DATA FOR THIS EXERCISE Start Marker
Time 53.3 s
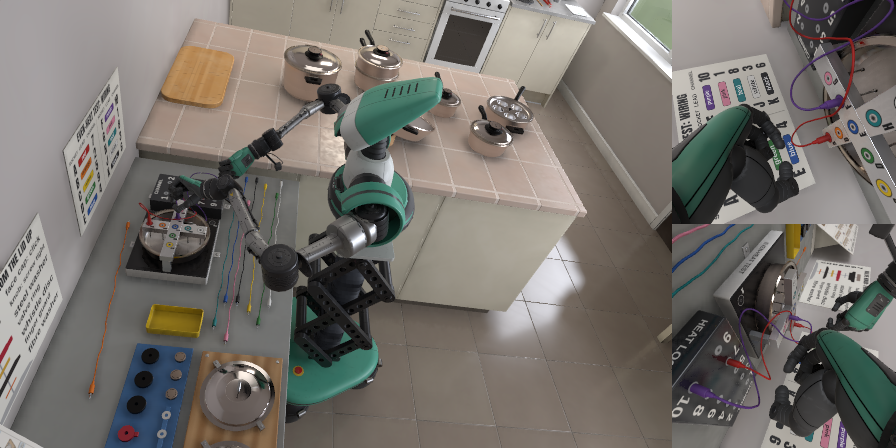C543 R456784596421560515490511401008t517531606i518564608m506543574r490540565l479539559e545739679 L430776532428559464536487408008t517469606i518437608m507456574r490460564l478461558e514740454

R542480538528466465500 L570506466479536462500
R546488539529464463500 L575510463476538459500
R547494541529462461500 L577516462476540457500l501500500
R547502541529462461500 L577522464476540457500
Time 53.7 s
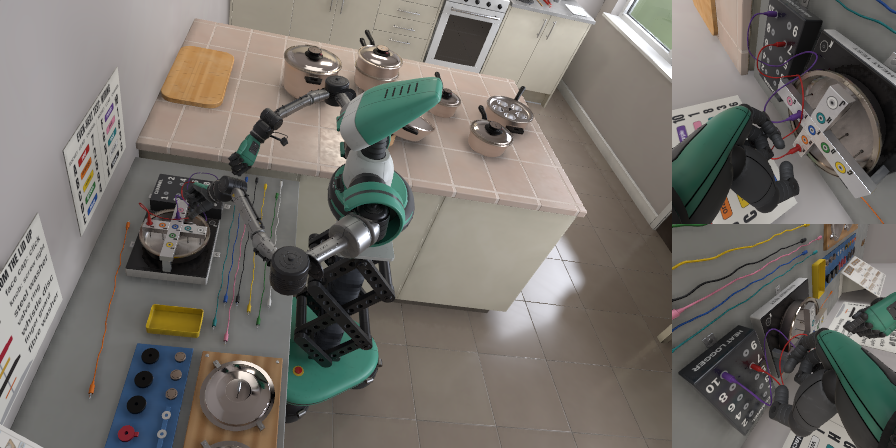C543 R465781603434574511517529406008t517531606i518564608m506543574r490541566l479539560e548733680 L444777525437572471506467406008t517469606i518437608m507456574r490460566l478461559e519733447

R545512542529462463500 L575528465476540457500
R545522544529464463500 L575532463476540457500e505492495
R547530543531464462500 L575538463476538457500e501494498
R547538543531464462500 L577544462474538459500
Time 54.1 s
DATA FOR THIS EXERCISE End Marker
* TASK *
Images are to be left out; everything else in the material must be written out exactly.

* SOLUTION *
Time 53.3 s
C543 R456784596421560515490511401008t517531606i518564608m506543574r490540565l479539559e545739679 L430776532428559464536487408008t517469606i518437608m507456574r490460564l478461558e514740454

R542480538528466465500 L570506466479536462500
R546488539529464463500 L575510463476538459500
R547494541529462461500 L577516462476540457500l501500500
R547502541529462461500 L577522464476540457500
Time 53.7 s
C543 R465781603434574511517529406008t517531606i518564608m506543574r490541566l479539560e548733680 L444777525437572471506467406008t517469606i518437608m507456574r490460566l478461559e519733447

R545512542529462463500 L575528465476540457500
R545522544529464463500 L575532463476540457500e505492495
R547530543531464462500 L575538463476538457500e501494498
R547538543531464462500 L577544462474538459500
Time 54.1 s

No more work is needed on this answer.